Crawlin' Chaos Blues
Crawlin’ Chaos Blues
    By
Edward M. Erdelac
    Damnation Books, LLC.
P.O. Box 3931
Santa Rosa, CA 95402-9998
    www.damnationbooks.com
    Crawlin’ Chaos Blues by Edward M. Erdelac
    Digital ISBN: 978-1-61572-257-0
    Cover art by: George Cotronis
Edited by: Lisa J. Jackson
    Copyedited by: Lisa J. Jackson
    Copyright 2010 Edward M. Erdelac
    Printed in the United States of America
Worldwide Electronic & Digital Rights
1st North American and UK Print Rights
    All rights reserved. No part of this book may be reproduced, scanned or distributed in any form, including digital and electronic or mechanical, including photocopying, recording, or by any information storage and retrieval system, without the prior written consent of the Publisher, except for brief quotes for use in reviews.

This book is a work of fiction. Characters, names, places and incidents either are the product of the author’s imagination or are used fictitiously, and any resemblance to any actual persons, living or dead, events, or locales is entirely coincidental.
    For Chester
    “This is where the soul
    of man never dies.”
    Crawlin’ Chaos Blues
    ‘It’s like a spirit from some dark valley, something that sprung up from the ocean–like Lucifer is on the Earth...’ – Howlin’ Wolf, 1968.
    Don’t nobody remember King Yeller. The Delta folks don’t like to talk ‘bout him like they do Muddy or BB or Robert Johnson, though I ‘spect he was as good as them if not better. I don’t know no white folks ever heard of him. They ain’t a page on him in all the blues books ever written.
    I ‘spect I’m the only one alive knows why.
    I met him in sixty-four in Chicago. In them days, the draft was in full swing, and I didn’t see no way out of it, so I figured I’d do some drivin’ around before Uncle Sam come callin’.
    I’d always wanted to hear that ‘lectric blues played, so I filled up the tank of my daddy’s ’52 Catalina, bought me a sack of tamales and a jar of moon off my cousin, and drove up there from Quito, Mississippi. I got to Maxwell Street on a Saturday when the Jew Town market was open. The sidewalk buskers and the gutbucket players paid the shop owners out they tips to run extension chords from the shops to they amps, and you could hear that ragged, powered sound goin’ all up and down the market like a rattletrap Ford with a cryin’ drunk at the wheel, crashin’ into the songs of the Gospel singers, street hustlers, and the yellin’ of the rummage sellers. A lady drummer let me blow my harp with her and her husband for pocket money. She told me ‘bout a place called Silvio’s on Lake and Kedzie where Howlin’ Wolf played on the weekends. I went over there to see him.
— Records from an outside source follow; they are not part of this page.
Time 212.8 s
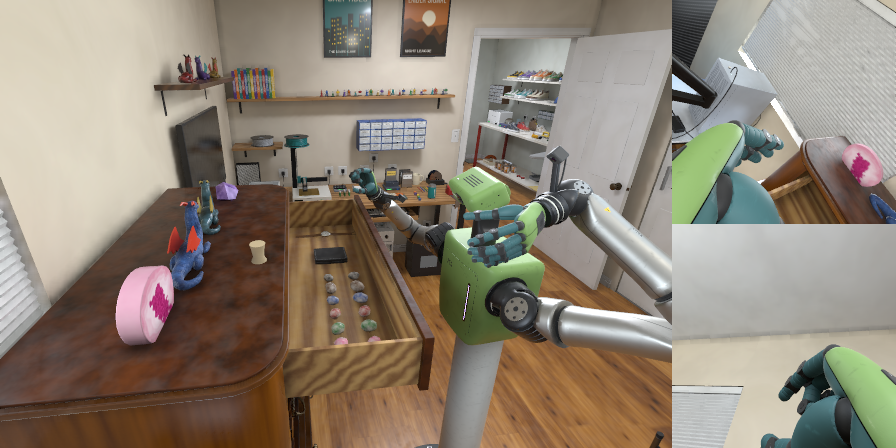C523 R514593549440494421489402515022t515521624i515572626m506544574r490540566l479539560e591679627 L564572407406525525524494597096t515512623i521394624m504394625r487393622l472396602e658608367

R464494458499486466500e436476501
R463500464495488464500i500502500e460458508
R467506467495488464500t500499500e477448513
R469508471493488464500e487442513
    I seent King Yeller when I pulled up. He was a little younger than me, skinny, high yeller, and red headed; a sharp dresser. A more troublesome lookin’ nigger you never did see. Had shifty, light-colored eyes and a way of talkin’ out the side of his mouth. When I first seent him, he was leanin’ on a beer sign watchin’ that Lake Street L clackin’ overhead, one bent Kool stuck in his lips, beatin’ out I Ain’t Superstitious as best he could on a rusty ol’ National with a pocket knife for a slide.
    “What we got here?” he said, when I come up on the curb.
    I figured he meant to hustle me and I wasn’t ‘bout to have it.
    “You got Harpoon Elkins here,” I said.
    “Harpoon,” he grinned, trying my name out. It wasn’t my Christian name sure, but I didn’t wanna go throwin’ that ‘round Chicago anyhow. “See you got Mississippi tags,” he said, noddin’ to my car.
    “Tha’s right,” I said.
    “You up from the Delta?”
    “Quito,” I said.
    “Man, I ain’t never heard of no Quinto.”
    “Quito. What that got to do with me?”
    “Ease up now, blood,” he said. I seent he had that pocket knife still between his bowin’ fingers.
    “Sound better you used a bottleneck,” I said.